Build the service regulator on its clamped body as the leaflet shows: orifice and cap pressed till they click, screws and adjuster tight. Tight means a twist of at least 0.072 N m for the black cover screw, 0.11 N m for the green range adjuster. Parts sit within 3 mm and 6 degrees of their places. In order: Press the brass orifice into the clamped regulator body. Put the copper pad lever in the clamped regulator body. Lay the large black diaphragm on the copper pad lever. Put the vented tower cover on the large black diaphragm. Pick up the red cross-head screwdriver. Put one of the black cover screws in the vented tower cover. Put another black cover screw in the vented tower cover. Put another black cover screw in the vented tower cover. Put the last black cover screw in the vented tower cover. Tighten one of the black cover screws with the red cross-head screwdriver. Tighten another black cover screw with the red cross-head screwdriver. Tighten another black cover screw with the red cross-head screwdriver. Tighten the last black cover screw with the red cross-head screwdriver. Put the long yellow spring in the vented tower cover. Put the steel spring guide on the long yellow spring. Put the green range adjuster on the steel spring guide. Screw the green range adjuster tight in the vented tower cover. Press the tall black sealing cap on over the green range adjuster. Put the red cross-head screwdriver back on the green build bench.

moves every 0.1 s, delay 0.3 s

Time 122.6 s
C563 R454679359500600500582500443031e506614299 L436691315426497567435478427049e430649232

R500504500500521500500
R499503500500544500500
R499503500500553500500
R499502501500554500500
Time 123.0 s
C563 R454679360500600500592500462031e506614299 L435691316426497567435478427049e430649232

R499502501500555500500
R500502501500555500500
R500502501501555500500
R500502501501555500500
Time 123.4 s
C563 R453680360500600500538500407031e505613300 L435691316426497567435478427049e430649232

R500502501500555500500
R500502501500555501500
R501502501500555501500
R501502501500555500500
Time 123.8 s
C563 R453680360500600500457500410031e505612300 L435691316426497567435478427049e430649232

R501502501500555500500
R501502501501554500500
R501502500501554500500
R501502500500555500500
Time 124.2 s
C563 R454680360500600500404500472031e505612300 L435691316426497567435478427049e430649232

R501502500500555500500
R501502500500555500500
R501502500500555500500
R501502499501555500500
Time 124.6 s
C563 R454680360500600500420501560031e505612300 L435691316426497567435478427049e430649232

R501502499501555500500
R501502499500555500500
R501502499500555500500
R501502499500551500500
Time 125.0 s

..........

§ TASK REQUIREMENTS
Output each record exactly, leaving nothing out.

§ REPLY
Build the service regulator on its clamped body as the leaflet shows: orifice and cap pressed till they click, screws and adjuster tight. Tight means a twist of at least 0.072 N m for the black cover screw, 0.11 N m for the green range adjuster. Parts sit within 3 mm and 6 degrees of their places. In order: Press the brass orifice into the clamped regulator body. Put the copper pad lever in the clamped regulator body. Lay the large black diaphragm on the copper pad lever. Put the vented tower cover on the large black diaphragm. Pick up the red cross-head screwdriver. Put one of the black cover screws in the vented tower cover. Put another black cover screw in the vented tower cover. Put another black cover screw in the vented tower cover. Put the last black cover screw in the vented tower cover. Tighten one of the black cover screws with the red cross-head screwdriver. Tighten another black cover screw with the red cross-head screwdriver. Tighten another black cover screw with the red cross-head screwdriver. Tighten the last black cover screw with the red cross-head screwdriver. Put the long yellow spring in the vented tower cover. Put the steel spring guide on the long yellow spring. Put the green range adjuster on the steel spring guide. Screw the green range adjuster tight in the vented tower cover. Press the tall black sealing cap on over the green range adjuster. Put the red cross-head screwdriver back on the green build bench.

moves every 0.1 s, delay 0.3 s

Time 122.6 s
C563 R454679359500600500582500443031e506614299 L436691315426497567435478427049e430649232

R500504500500521500500
R499503500500544500500
R499503500500553500500
R499502501500554500500
Time 123.0 s
C563 R454679360500600500592500462031e506614299 L435691316426497567435478427049e430649232

R499502501500555500500
R500502501500555500500
R500502501501555500500
R500502501501555500500
Time 123.4 s
C563 R453680360500600500538500407031e505613300 L435691316426497567435478427049e430649232

R500502501500555500500
R500502501500555501500
R501502501500555501500
R501502501500555500500
Time 123.8 s
C563 R453680360500600500457500410031e505612300 L435691316426497567435478427049e430649232

R501502501500555500500
R501502501501554500500
R501502500501554500500
R501502500500555500500
Time 124.2 s
C563 R454680360500600500404500472031e505612300 L435691316426497567435478427049e430649232

R501502500500555500500
R501502500500555500500
R501502500500555500500
R501502499501555500500
Time 124.6 s
C563 R454680360500600500420501560031e505612300 L435691316426497567435478427049e430649232

R501502499501555500500
R501502499500555500500
R501502499500555500500
R501502499500551500500
Time 125.0 s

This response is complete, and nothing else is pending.